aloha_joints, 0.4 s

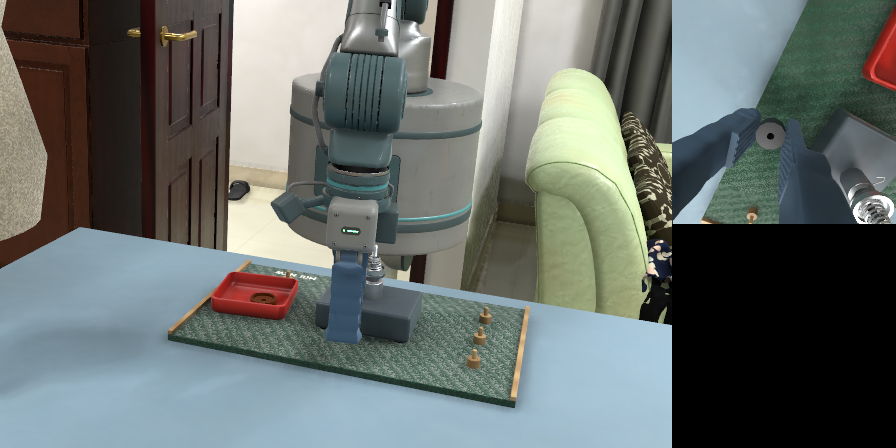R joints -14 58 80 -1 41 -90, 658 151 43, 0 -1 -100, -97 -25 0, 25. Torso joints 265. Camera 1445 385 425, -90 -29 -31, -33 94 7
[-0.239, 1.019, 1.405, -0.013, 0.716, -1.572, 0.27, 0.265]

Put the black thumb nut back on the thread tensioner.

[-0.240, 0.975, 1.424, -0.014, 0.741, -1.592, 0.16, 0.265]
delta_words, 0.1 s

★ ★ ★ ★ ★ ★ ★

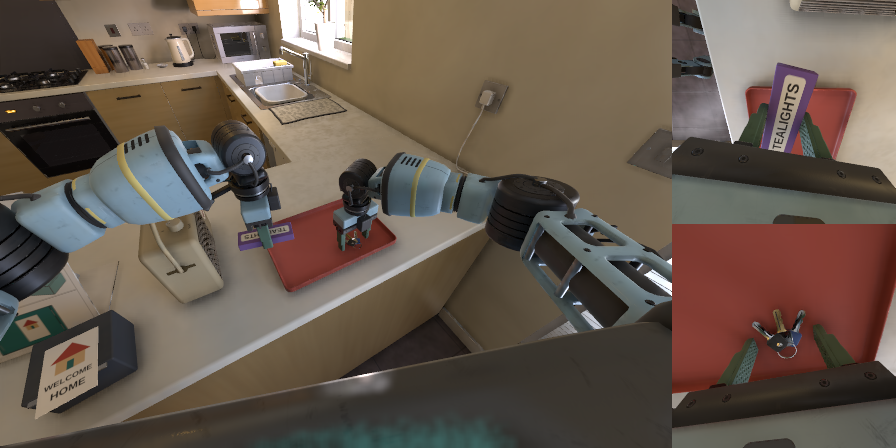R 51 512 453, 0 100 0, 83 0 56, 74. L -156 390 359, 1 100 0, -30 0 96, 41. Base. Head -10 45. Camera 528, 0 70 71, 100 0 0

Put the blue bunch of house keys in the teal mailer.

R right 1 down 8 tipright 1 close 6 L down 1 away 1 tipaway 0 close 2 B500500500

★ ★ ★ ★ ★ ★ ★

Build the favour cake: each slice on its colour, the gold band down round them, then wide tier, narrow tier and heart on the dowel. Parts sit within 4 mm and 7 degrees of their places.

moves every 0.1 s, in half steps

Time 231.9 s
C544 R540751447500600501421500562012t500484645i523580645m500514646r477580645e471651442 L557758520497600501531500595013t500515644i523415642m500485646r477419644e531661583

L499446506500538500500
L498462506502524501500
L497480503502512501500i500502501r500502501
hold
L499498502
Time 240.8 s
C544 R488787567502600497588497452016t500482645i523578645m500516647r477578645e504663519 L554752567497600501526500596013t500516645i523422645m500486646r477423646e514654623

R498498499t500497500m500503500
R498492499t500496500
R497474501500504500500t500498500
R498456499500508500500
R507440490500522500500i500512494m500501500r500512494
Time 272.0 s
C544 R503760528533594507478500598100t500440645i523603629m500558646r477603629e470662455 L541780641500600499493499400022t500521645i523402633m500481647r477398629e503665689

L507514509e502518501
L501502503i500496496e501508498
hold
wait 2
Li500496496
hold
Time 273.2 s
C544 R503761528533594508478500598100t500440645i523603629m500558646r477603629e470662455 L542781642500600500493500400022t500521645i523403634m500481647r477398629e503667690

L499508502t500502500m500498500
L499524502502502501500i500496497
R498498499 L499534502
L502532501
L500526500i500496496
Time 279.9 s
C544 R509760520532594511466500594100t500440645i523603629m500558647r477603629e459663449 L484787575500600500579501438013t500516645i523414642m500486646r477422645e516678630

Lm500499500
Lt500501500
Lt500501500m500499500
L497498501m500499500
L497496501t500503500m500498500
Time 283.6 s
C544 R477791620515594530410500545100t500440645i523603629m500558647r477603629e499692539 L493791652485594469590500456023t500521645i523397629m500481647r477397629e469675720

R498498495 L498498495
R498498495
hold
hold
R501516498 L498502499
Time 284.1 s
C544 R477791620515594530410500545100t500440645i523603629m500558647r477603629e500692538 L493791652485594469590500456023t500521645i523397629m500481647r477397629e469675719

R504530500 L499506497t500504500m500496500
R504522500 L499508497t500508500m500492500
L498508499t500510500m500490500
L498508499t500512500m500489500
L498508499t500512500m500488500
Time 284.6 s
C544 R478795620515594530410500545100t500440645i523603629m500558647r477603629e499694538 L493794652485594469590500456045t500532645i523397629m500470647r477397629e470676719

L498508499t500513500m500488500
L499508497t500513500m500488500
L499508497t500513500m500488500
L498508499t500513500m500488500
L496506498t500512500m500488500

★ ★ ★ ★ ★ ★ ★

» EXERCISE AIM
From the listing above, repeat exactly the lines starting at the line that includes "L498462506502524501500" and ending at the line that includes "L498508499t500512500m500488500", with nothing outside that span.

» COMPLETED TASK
L498462506502524501500
L497480503502512501500i500502501r500502501
hold
L499498502
Time 240.8 s
C544 R488787567502600497588497452016t500482645i523578645m500516647r477578645e504663519 L554752567497600501526500596013t500516645i523422645m500486646r477423646e514654623

R498498499t500497500m500503500
R498492499t500496500
R497474501500504500500t500498500
R498456499500508500500
R507440490500522500500i500512494m500501500r500512494
Time 272.0 s
C544 R503760528533594507478500598100t500440645i523603629m500558646r477603629e470662455 L541780641500600499493499400022t500521645i523402633m500481647r477398629e503665689

L507514509e502518501
L501502503i500496496e501508498
hold
wait 2
Li500496496
hold
Time 273.2 s
C544 R503761528533594508478500598100t500440645i523603629m500558646r477603629e470662455 L542781642500600500493500400022t500521645i523403634m500481647r477398629e503667690

L499508502t500502500m500498500
L499524502502502501500i500496497
R498498499 L499534502
L502532501
L500526500i500496496
Time 279.9 s
C544 R509760520532594511466500594100t500440645i523603629m500558647r477603629e459663449 L484787575500600500579501438013t500516645i523414642m500486646r477422645e516678630

Lm500499500
Lt500501500
Lt500501500m500499500
L497498501m500499500
L497496501t500503500m500498500
Time 283.6 s
C544 R477791620515594530410500545100t500440645i523603629m500558647r477603629e499692539 L493791652485594469590500456023t500521645i523397629m500481647r477397629e469675720

R498498495 L498498495
R498498495
hold
hold
R501516498 L498502499
Time 284.1 s
C544 R477791620515594530410500545100t500440645i523603629m500558647r477603629e500692538 L493791652485594469590500456023t500521645i523397629m500481647r477397629e469675719

R504530500 L499506497t500504500m500496500
R504522500 L499508497t500508500m500492500
L498508499t500510500m500490500
L498508499t500512500m500489500
L498508499t500512500m500488500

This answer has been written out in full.